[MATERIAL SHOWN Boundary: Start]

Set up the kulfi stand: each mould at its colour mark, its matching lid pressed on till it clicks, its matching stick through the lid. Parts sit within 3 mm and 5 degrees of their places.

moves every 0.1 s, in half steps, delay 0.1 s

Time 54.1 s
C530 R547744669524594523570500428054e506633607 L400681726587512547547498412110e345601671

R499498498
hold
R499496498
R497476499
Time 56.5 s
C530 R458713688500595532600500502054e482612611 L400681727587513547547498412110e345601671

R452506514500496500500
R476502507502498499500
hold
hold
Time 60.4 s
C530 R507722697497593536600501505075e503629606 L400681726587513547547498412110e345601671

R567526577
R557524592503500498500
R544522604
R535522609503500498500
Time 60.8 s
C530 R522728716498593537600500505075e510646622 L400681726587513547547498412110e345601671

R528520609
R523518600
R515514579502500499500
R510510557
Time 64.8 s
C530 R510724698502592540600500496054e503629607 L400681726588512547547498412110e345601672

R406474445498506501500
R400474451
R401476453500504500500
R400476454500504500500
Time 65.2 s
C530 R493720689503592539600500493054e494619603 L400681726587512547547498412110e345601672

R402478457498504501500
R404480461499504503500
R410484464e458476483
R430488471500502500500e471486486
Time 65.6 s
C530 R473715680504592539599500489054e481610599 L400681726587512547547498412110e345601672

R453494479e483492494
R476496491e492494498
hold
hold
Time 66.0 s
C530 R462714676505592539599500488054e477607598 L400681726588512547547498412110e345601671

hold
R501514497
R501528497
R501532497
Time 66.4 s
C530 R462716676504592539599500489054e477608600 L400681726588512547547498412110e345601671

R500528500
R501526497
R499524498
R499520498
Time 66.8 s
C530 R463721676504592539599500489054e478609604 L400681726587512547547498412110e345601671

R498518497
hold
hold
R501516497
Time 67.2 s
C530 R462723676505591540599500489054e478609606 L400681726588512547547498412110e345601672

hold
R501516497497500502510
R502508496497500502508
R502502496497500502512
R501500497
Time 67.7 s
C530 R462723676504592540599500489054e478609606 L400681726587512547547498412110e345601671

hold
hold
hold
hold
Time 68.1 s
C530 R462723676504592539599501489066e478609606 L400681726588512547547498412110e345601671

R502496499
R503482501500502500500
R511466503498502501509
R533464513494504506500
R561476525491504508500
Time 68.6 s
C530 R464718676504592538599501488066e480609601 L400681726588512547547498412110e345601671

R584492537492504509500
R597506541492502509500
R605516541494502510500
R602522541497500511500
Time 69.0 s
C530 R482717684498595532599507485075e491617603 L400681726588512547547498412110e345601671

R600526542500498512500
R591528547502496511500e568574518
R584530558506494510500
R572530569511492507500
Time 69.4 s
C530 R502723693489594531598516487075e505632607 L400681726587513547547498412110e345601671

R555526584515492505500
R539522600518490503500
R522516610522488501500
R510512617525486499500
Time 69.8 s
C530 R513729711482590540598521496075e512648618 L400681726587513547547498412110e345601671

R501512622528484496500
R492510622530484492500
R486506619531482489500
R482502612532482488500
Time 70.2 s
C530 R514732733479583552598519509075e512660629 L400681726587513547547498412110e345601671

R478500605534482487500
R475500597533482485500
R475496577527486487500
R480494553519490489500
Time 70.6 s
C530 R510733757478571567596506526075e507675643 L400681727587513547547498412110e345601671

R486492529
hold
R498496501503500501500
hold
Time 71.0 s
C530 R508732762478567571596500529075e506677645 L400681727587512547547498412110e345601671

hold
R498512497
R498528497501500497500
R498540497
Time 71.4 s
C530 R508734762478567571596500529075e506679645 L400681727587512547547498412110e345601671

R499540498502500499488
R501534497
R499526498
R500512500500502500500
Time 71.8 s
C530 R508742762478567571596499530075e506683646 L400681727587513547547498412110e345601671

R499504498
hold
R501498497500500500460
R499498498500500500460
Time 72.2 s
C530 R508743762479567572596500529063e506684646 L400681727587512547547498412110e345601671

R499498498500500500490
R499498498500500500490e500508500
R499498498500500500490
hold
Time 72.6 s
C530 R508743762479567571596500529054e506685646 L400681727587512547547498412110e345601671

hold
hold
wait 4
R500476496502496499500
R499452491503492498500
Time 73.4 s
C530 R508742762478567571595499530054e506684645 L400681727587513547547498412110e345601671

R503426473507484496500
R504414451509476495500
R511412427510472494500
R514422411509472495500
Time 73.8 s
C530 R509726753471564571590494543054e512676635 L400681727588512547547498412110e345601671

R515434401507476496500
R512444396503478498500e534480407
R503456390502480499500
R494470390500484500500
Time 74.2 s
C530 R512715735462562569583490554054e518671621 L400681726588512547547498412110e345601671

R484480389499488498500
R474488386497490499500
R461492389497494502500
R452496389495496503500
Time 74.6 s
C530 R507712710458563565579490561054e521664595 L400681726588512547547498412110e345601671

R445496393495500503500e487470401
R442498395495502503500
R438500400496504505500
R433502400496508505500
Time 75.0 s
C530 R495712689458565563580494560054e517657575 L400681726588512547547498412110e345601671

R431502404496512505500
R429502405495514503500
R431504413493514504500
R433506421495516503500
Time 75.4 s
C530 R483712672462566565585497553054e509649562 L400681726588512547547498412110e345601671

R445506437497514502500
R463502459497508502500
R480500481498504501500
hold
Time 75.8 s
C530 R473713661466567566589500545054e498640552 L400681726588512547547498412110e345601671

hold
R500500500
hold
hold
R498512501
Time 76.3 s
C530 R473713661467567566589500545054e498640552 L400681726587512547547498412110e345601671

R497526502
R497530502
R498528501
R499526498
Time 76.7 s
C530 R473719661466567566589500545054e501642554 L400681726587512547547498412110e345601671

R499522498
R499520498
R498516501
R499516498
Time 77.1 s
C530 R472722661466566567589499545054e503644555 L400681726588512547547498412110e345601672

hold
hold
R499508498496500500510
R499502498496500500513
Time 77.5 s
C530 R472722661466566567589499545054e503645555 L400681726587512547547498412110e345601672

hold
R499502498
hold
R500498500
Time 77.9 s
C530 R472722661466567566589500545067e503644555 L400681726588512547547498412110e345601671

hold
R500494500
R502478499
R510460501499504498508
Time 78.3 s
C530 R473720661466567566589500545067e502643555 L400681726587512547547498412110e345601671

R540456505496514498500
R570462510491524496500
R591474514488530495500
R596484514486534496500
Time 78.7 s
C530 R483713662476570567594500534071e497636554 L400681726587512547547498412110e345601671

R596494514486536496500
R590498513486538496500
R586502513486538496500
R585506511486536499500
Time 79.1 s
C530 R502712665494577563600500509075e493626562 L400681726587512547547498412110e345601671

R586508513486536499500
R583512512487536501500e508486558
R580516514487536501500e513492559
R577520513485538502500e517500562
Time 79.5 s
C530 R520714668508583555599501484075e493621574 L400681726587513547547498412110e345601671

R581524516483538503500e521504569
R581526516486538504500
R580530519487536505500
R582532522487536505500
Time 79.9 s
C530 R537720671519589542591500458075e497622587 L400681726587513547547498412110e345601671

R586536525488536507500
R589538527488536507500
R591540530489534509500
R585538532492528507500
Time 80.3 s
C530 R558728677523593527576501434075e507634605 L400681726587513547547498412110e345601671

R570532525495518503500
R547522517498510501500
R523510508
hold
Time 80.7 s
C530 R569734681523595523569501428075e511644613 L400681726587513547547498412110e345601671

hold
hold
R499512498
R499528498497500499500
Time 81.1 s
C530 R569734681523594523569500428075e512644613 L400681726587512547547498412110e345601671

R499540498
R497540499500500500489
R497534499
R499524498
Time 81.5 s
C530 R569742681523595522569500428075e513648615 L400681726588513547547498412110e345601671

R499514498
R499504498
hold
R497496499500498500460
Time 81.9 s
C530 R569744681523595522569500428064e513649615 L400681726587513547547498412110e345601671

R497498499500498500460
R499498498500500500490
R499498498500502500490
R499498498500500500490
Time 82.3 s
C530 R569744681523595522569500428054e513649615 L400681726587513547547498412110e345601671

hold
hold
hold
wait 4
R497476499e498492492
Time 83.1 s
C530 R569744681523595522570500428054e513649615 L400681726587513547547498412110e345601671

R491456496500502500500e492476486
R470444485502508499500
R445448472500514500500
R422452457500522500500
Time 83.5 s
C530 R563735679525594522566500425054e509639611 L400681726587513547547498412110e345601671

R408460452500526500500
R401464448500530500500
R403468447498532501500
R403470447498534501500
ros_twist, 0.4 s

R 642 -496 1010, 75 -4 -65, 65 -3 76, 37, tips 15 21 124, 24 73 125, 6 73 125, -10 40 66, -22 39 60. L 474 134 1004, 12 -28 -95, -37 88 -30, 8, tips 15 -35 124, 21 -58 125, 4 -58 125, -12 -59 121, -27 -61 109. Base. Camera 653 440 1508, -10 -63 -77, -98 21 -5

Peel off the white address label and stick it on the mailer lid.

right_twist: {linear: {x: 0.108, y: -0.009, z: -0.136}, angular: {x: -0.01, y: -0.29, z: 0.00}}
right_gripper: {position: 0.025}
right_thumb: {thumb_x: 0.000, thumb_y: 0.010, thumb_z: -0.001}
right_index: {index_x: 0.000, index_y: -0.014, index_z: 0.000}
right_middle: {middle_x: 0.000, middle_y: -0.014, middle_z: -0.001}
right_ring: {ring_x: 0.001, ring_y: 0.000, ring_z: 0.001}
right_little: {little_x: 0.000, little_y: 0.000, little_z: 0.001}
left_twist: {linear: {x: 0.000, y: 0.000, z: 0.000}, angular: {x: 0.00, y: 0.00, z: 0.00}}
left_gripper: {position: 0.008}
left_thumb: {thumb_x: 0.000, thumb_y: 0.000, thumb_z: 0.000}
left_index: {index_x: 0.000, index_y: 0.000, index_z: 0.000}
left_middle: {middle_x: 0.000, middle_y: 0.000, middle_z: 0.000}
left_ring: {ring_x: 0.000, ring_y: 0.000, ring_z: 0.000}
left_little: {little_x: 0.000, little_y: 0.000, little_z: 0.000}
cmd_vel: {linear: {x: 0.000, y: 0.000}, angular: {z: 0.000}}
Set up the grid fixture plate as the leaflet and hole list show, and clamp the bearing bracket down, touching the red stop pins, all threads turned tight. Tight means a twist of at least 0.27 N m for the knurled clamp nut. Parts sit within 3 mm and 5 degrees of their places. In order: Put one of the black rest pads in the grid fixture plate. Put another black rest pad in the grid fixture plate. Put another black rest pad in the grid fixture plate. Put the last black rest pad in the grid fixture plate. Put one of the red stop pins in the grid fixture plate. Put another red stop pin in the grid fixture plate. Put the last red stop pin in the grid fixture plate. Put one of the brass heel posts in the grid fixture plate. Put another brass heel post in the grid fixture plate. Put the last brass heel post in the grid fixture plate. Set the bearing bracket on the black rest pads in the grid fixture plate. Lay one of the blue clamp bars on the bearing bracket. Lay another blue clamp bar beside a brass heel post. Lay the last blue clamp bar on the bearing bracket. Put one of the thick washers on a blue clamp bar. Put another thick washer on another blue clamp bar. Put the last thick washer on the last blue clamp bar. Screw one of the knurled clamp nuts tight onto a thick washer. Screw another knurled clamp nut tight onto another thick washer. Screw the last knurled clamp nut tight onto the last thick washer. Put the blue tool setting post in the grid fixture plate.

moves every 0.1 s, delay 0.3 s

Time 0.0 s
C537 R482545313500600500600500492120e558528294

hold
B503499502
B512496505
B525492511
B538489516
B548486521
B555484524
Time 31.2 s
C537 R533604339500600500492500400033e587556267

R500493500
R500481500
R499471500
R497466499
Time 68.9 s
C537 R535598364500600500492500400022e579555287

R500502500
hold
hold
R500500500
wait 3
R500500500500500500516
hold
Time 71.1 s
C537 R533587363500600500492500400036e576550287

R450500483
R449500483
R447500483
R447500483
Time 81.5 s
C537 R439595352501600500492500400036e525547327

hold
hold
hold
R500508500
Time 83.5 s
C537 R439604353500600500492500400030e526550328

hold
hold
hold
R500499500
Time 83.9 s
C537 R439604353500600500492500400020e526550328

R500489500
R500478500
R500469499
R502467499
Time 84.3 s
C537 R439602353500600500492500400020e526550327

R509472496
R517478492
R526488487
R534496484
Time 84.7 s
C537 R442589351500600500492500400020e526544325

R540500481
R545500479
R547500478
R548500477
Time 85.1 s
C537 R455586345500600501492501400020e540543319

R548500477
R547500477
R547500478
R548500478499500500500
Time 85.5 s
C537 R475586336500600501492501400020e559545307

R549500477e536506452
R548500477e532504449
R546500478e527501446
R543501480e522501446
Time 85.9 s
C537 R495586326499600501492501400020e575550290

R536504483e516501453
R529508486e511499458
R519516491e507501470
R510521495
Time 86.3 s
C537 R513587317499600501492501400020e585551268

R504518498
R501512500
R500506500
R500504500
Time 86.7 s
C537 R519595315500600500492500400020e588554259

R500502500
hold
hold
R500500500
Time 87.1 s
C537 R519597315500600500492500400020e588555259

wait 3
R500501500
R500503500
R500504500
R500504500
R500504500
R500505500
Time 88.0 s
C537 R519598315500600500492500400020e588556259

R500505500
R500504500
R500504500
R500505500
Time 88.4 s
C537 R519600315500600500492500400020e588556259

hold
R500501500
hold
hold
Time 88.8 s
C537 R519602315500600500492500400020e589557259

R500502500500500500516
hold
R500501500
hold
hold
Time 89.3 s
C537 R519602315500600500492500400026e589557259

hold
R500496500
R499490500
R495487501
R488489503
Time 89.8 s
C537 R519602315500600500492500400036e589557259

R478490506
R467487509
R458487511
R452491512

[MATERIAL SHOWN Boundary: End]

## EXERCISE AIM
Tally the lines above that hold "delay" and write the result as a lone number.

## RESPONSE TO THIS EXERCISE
2